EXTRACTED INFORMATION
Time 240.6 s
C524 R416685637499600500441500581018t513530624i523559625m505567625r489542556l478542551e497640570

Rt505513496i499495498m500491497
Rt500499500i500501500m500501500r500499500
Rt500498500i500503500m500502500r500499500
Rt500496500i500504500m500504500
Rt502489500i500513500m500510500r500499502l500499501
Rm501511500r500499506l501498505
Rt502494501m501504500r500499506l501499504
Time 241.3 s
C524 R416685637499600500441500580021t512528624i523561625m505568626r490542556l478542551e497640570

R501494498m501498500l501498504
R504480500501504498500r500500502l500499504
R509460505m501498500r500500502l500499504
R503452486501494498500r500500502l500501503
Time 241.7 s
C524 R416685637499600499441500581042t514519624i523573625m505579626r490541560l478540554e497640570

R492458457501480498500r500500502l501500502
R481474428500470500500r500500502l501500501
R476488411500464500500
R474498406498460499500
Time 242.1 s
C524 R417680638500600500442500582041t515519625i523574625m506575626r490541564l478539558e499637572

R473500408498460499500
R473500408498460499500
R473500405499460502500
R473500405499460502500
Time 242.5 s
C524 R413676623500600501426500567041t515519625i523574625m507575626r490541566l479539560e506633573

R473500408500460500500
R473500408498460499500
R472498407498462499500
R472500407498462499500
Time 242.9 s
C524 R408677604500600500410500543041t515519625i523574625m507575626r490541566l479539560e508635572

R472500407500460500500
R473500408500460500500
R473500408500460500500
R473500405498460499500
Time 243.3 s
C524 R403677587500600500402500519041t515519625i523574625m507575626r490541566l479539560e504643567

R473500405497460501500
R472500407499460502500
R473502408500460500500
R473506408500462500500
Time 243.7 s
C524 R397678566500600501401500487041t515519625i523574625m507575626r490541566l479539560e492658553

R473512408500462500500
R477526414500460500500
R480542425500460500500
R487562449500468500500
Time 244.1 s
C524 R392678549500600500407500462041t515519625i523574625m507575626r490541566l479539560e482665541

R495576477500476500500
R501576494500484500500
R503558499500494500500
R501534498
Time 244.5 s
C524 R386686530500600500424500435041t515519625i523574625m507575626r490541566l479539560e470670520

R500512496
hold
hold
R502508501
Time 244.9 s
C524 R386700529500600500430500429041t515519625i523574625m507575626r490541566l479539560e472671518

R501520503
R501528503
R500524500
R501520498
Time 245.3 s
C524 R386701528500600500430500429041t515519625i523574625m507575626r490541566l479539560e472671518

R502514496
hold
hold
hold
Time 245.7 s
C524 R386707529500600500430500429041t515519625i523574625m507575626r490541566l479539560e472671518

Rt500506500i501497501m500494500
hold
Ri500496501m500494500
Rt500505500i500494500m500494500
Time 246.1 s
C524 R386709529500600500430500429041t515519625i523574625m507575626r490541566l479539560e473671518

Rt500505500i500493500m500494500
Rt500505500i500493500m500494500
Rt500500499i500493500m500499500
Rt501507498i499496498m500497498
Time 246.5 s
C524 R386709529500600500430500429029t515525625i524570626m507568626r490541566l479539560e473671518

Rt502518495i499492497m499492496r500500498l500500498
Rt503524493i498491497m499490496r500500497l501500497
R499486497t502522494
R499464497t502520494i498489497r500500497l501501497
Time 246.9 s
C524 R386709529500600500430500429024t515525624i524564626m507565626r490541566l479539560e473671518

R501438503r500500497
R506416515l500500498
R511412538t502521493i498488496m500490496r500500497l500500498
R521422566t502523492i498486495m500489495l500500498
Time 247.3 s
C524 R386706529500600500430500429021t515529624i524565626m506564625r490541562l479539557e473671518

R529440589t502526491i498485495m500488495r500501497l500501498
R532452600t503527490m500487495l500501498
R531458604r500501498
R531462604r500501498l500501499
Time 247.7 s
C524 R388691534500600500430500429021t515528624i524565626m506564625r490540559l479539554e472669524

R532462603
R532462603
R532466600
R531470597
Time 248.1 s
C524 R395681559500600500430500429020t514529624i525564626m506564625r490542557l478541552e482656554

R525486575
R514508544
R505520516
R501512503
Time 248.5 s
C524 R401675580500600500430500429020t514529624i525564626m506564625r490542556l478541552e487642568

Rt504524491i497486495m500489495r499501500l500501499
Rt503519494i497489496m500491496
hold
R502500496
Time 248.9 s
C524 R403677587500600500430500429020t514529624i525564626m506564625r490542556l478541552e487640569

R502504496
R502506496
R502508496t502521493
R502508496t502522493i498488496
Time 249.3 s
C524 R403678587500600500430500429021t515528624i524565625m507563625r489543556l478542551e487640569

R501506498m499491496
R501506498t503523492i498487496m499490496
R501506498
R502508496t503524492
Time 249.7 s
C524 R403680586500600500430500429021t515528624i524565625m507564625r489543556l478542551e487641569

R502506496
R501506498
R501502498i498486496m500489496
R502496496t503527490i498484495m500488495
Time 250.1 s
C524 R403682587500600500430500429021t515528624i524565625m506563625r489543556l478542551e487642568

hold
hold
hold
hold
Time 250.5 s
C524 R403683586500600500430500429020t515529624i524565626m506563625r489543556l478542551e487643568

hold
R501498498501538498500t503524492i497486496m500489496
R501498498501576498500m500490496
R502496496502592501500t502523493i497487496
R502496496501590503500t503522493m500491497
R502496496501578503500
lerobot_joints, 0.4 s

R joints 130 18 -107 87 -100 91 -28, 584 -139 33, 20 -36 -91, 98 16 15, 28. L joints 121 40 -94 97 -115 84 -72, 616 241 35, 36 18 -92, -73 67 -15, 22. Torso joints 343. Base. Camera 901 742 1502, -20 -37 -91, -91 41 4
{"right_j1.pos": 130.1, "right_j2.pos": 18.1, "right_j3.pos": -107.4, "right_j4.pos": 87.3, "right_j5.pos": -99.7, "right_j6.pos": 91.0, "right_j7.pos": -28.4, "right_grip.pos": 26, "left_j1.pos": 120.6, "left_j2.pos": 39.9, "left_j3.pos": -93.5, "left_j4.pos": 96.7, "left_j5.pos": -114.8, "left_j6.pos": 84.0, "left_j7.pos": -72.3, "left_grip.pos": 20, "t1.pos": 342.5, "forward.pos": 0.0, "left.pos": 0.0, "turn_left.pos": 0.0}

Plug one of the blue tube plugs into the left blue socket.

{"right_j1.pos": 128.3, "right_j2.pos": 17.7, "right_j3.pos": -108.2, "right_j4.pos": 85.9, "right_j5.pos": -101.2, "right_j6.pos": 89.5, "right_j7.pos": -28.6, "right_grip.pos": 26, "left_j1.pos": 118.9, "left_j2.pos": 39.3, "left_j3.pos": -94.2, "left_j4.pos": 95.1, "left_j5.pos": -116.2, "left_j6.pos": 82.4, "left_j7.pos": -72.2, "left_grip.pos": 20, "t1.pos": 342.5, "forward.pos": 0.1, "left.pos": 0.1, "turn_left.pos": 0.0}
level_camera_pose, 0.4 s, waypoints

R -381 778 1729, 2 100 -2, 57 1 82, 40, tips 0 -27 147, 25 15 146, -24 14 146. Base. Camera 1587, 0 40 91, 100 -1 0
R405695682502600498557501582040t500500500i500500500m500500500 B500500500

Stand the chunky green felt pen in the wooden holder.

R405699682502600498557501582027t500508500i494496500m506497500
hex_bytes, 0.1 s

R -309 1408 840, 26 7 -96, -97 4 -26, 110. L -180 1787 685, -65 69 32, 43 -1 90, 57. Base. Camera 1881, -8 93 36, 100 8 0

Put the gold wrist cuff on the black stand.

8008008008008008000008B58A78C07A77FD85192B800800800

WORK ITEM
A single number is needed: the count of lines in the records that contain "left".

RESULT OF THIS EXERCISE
3